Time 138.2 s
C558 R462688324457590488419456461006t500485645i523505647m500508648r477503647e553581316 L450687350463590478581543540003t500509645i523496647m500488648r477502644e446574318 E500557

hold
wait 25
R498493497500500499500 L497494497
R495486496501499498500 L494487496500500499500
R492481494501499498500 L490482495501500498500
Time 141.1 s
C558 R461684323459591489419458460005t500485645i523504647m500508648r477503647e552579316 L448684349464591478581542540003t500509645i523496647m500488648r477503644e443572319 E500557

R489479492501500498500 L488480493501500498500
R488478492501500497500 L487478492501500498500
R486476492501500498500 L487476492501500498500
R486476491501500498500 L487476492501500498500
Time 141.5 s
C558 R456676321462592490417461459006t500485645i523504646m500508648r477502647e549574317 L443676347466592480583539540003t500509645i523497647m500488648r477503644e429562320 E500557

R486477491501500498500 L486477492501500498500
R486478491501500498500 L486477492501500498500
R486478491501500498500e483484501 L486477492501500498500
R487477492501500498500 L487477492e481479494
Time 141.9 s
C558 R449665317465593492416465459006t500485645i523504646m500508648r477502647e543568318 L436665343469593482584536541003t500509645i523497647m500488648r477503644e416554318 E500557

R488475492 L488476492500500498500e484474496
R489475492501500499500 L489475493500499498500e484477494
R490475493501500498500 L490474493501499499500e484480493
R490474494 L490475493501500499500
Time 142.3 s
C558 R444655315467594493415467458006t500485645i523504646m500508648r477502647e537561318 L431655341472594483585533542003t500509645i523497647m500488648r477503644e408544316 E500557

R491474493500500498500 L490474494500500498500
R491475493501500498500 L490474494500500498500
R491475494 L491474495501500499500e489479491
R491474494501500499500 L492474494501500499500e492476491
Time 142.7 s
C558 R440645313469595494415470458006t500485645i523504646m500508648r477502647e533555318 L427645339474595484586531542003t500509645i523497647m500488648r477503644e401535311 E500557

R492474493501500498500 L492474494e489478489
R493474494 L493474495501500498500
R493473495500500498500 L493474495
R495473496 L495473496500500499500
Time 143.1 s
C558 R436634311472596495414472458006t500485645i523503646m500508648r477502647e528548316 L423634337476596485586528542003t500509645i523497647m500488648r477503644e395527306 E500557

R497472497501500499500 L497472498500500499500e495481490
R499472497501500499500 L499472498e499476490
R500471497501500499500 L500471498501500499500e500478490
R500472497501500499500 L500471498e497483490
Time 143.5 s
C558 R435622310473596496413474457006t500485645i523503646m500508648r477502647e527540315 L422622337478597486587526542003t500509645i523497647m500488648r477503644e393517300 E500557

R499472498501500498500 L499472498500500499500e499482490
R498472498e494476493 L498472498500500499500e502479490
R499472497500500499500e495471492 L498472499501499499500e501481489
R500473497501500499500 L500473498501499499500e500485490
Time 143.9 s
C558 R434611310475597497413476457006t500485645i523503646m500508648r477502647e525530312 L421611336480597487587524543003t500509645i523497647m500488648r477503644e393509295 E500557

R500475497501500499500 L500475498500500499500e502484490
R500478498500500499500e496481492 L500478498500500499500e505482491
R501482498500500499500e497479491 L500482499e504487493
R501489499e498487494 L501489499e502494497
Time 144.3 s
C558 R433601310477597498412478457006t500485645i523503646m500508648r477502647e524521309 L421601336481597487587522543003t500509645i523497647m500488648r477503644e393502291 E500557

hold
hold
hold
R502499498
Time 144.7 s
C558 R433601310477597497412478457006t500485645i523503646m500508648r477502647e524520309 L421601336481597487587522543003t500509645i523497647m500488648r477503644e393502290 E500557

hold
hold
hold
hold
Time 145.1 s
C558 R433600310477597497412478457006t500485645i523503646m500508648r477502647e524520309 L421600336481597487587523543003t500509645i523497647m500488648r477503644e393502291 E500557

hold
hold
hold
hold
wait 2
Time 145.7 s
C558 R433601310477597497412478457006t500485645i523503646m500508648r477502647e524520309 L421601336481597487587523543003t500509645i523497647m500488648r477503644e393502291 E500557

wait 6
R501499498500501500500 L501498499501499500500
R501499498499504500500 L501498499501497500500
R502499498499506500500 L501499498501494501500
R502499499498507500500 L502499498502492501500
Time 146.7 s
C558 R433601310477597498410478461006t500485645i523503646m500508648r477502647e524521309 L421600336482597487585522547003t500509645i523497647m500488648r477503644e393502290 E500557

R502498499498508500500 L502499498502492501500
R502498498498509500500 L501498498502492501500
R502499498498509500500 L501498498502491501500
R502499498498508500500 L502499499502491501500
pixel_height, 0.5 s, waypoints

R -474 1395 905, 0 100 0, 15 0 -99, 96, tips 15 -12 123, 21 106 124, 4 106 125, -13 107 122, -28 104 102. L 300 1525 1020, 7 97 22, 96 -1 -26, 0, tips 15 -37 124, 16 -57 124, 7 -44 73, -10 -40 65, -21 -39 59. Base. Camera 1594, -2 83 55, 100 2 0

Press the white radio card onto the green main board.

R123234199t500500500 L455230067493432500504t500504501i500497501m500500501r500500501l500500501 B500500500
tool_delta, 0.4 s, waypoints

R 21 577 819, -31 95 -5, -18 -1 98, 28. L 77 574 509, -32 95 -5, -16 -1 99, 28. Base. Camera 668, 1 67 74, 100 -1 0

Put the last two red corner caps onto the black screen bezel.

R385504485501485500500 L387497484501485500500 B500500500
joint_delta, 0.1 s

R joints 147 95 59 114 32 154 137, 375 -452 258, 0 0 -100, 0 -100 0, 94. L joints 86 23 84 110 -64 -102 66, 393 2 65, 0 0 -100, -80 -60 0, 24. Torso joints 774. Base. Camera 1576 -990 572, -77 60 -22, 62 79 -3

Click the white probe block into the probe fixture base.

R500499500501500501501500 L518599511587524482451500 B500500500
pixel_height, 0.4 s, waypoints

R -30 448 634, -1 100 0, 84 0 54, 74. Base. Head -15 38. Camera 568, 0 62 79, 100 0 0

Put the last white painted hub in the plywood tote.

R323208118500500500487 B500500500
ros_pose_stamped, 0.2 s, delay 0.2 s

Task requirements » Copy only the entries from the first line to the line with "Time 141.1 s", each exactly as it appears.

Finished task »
Time 138.2 s
C558 R462688324457590488419456461006t500485645i523505647m500508648r477503647e553581316 L450687350463590478581543540003t500509645i523496647m500488648r477502644e446574318 E500557

hold
wait 25
R498493497500500499500 L497494497
R495486496501499498500 L494487496500500499500
R492481494501499498500 L490482495501500498500
Time 141.1 s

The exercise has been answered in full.